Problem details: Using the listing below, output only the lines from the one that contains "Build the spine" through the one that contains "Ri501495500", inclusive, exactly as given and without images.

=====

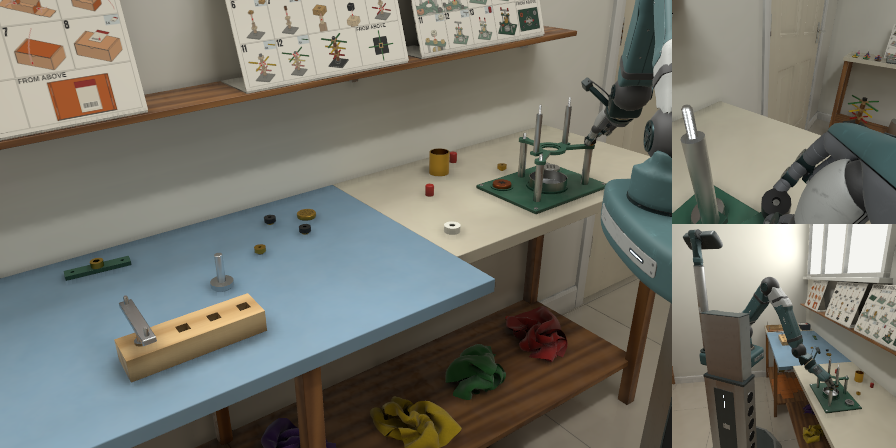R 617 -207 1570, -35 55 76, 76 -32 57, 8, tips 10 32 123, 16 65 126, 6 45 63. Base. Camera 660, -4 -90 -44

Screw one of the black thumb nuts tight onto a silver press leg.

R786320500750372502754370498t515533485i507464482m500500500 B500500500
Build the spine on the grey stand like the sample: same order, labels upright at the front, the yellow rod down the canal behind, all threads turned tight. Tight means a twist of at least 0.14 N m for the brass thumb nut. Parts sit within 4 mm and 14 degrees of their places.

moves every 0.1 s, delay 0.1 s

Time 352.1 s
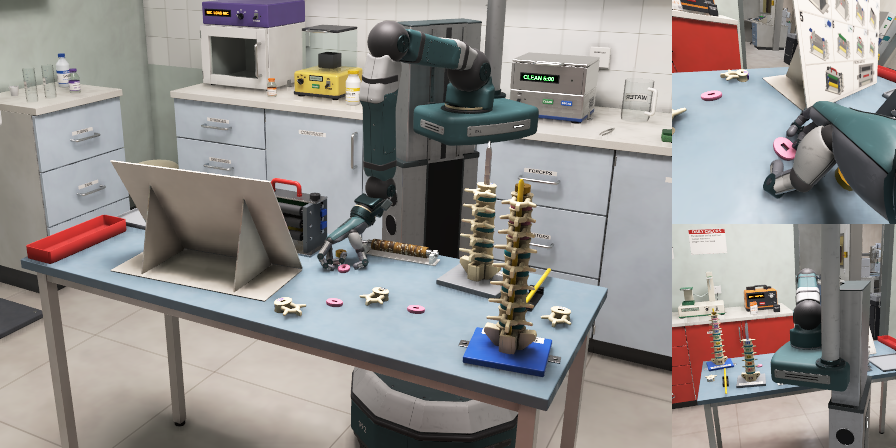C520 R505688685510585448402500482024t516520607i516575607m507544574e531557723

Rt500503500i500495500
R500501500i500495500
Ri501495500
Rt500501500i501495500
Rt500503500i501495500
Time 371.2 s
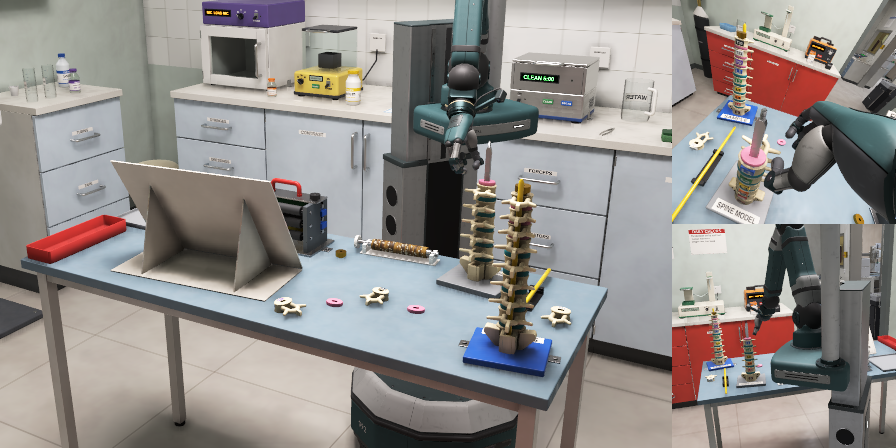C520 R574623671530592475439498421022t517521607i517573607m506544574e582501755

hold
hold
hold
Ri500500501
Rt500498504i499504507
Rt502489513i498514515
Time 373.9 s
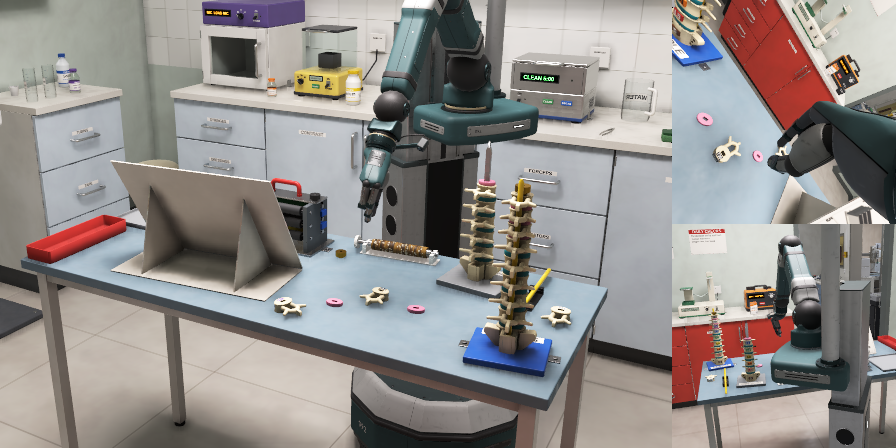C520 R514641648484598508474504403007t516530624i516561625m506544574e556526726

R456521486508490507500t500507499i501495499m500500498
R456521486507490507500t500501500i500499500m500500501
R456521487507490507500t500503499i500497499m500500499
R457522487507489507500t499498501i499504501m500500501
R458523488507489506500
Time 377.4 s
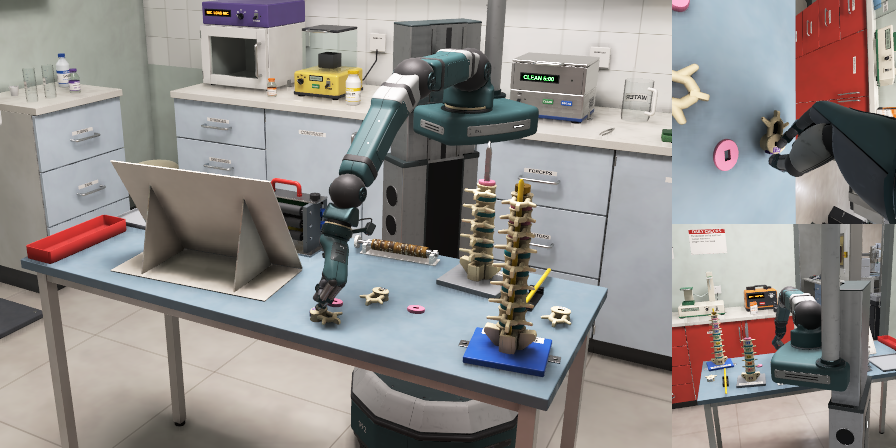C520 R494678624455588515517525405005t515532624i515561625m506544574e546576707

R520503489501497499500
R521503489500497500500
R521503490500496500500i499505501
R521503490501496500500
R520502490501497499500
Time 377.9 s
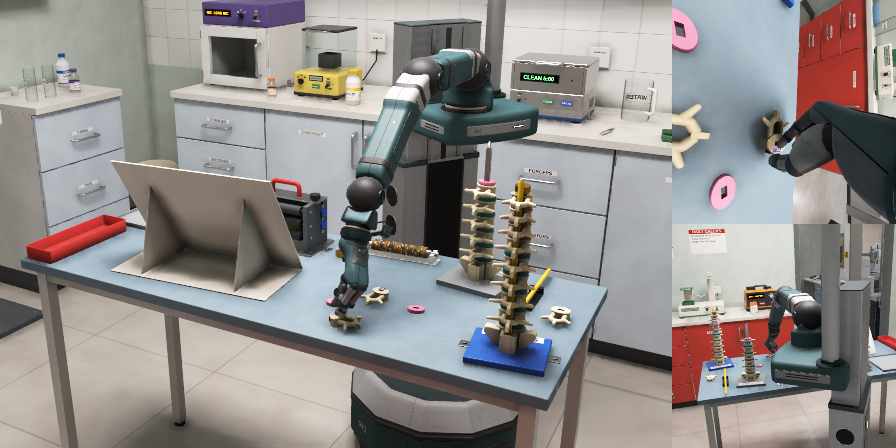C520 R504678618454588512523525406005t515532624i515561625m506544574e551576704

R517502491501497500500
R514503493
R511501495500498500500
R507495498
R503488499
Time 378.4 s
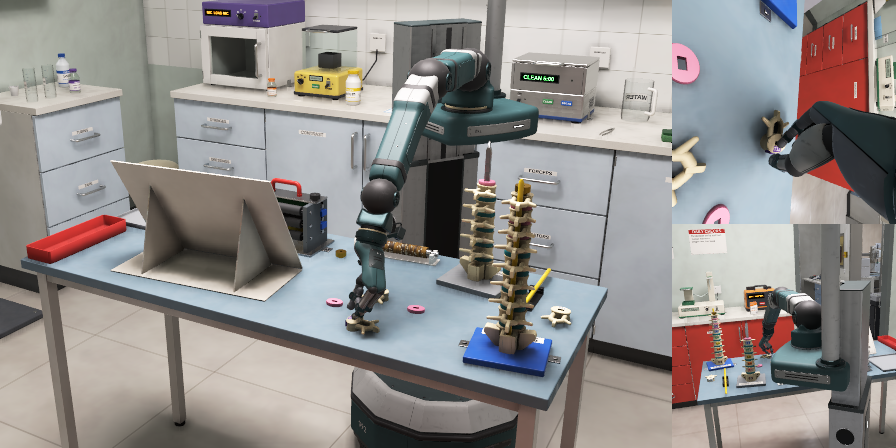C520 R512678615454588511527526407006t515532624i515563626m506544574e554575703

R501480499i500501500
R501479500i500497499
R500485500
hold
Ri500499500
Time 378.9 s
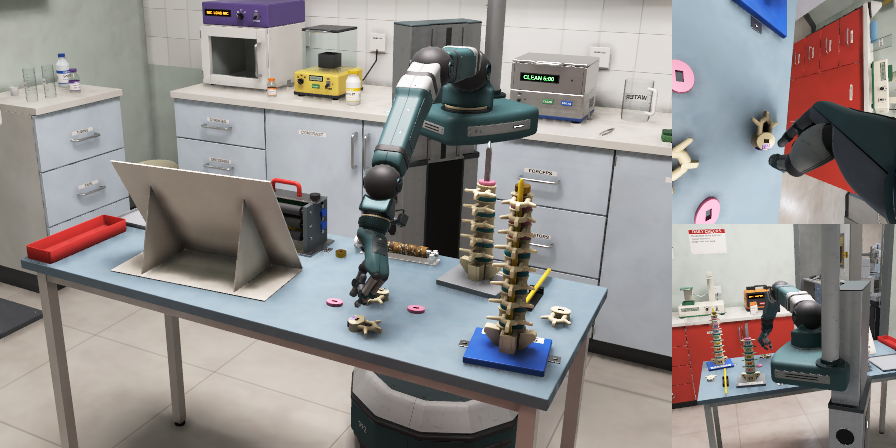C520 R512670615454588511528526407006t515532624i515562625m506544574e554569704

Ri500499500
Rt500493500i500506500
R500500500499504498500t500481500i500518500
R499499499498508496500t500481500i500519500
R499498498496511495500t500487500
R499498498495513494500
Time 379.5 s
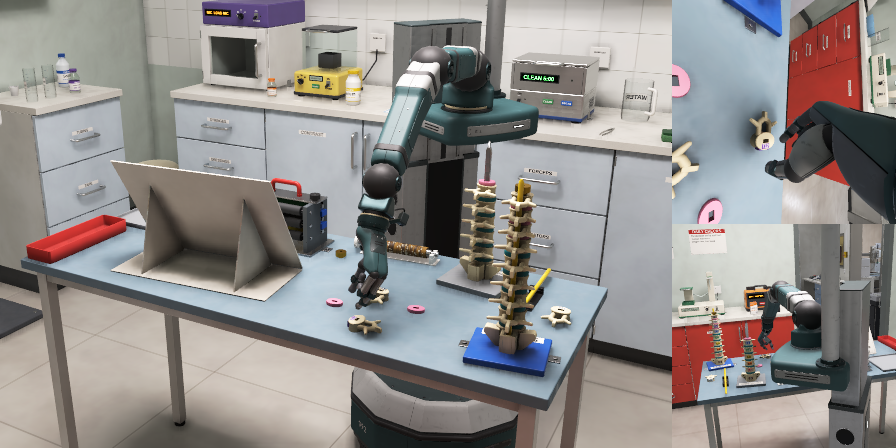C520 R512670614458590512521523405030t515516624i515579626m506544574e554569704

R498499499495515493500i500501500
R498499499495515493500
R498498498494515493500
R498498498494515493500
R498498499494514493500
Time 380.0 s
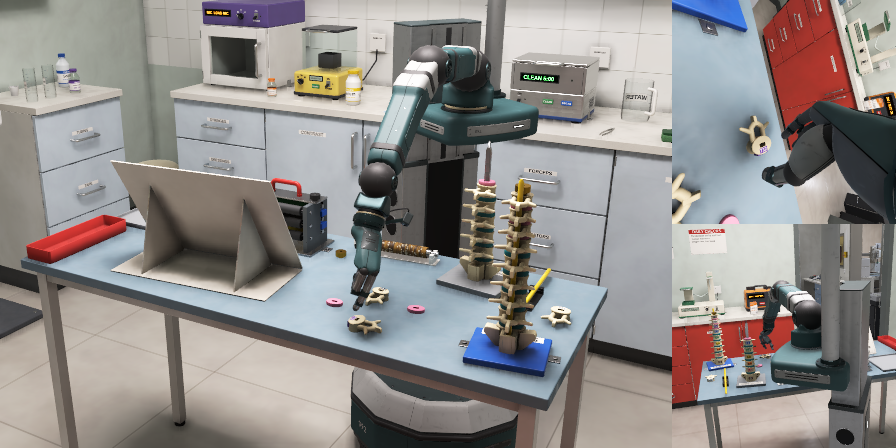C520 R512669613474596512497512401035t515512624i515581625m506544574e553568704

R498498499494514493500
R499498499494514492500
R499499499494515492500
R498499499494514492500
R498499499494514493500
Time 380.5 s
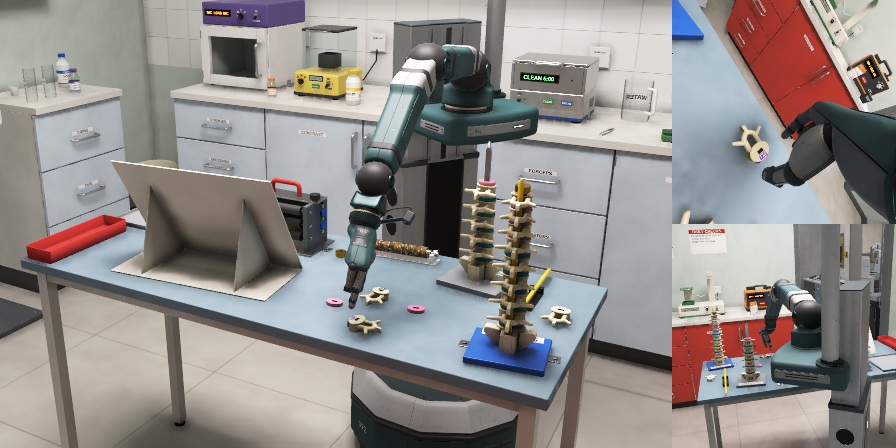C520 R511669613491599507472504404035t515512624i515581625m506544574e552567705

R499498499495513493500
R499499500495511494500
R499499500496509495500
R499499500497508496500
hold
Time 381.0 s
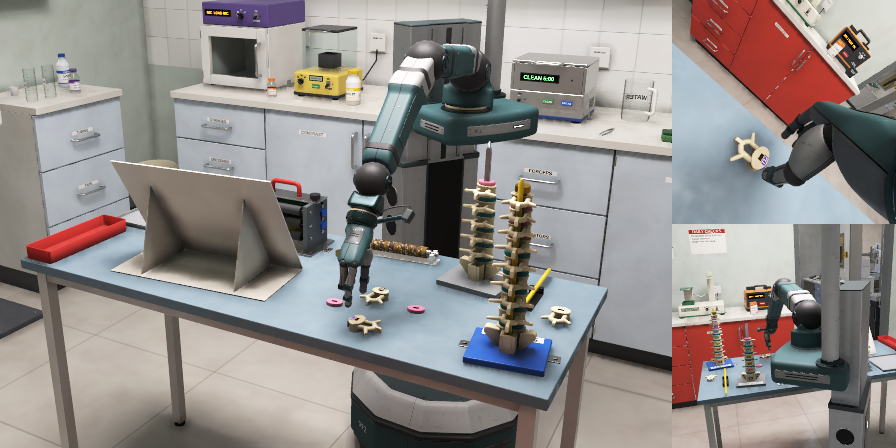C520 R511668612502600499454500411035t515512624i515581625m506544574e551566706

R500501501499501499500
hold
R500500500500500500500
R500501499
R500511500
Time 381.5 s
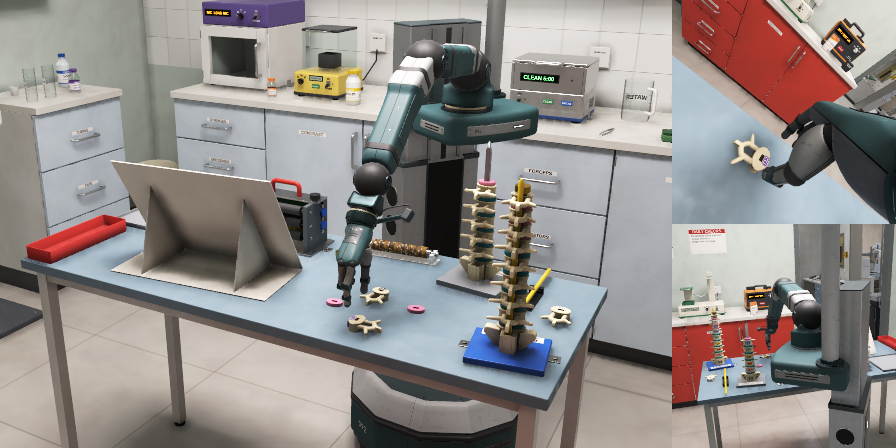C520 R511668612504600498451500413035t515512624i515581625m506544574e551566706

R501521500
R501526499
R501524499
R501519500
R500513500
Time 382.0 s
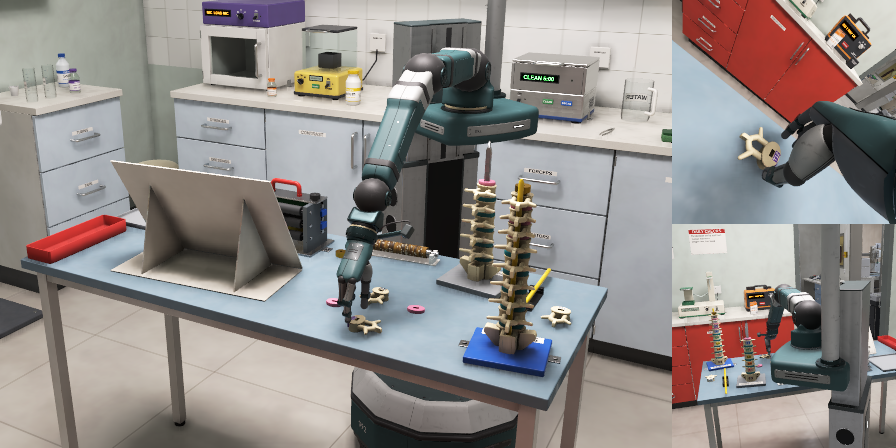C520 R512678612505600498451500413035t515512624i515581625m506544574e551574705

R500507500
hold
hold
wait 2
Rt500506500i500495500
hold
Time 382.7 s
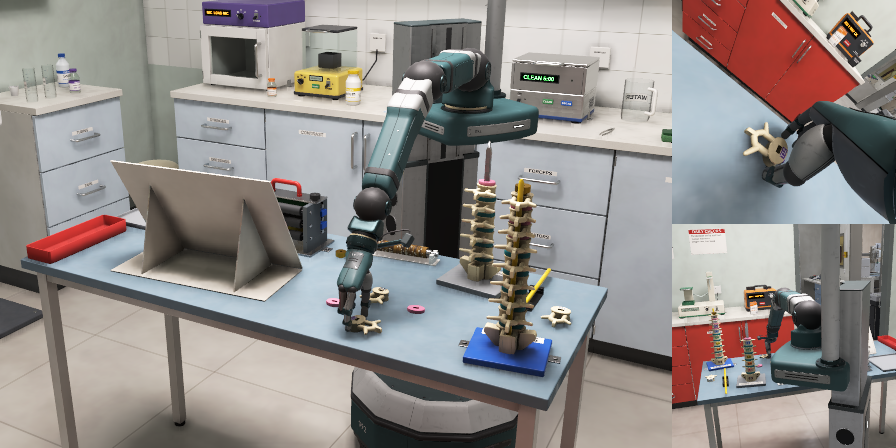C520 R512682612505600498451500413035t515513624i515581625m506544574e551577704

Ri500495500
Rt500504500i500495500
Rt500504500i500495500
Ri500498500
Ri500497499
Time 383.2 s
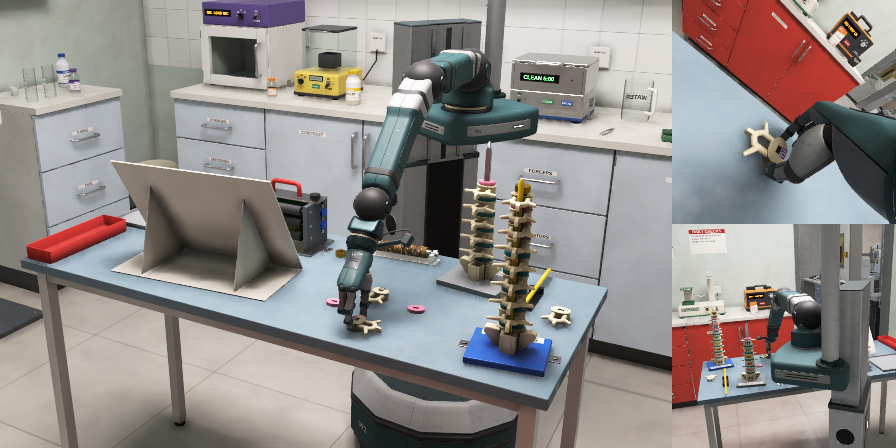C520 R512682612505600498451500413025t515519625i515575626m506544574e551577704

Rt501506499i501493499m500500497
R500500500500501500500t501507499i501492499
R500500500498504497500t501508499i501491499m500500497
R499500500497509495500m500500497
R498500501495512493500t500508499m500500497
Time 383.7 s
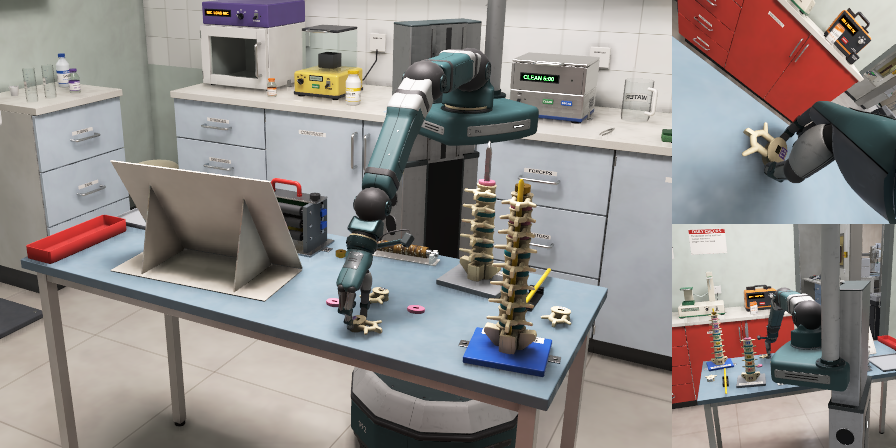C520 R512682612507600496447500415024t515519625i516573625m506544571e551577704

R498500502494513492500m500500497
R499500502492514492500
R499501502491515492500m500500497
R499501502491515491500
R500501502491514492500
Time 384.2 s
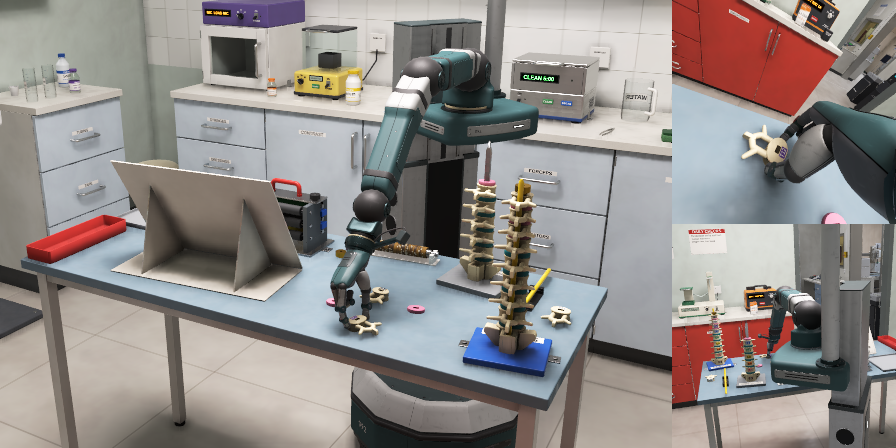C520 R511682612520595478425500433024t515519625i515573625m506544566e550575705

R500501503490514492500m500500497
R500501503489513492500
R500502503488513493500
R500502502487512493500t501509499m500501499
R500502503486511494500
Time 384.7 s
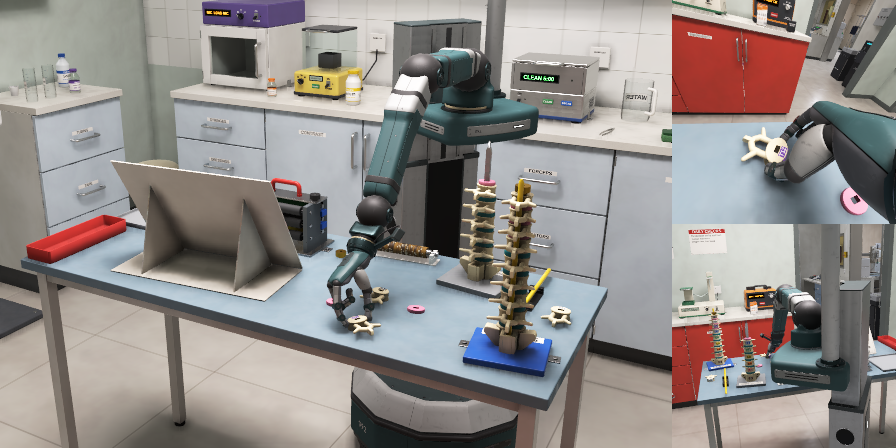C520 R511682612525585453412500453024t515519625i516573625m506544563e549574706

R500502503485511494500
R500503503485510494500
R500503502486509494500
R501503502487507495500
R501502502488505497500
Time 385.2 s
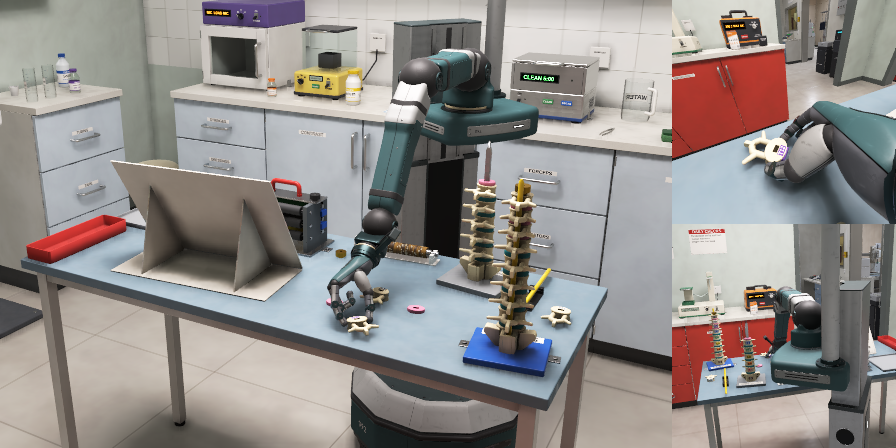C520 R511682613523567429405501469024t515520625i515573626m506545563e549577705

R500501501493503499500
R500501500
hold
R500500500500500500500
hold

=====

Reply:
Build the spine on the grey stand like the sample: same order, labels upright at the front, the yellow rod down the canal behind, all threads turned tight. Tight means a twist of at least 0.14 N m for the brass thumb nut. Parts sit within 4 mm and 14 degrees of their places.

moves every 0.1 s, delay 0.1 s

Time 352.1 s
C520 R505688685510585448402500482024t516520607i516575607m507544574e531557723

Rt500503500i500495500
R500501500i500495500
Ri501495500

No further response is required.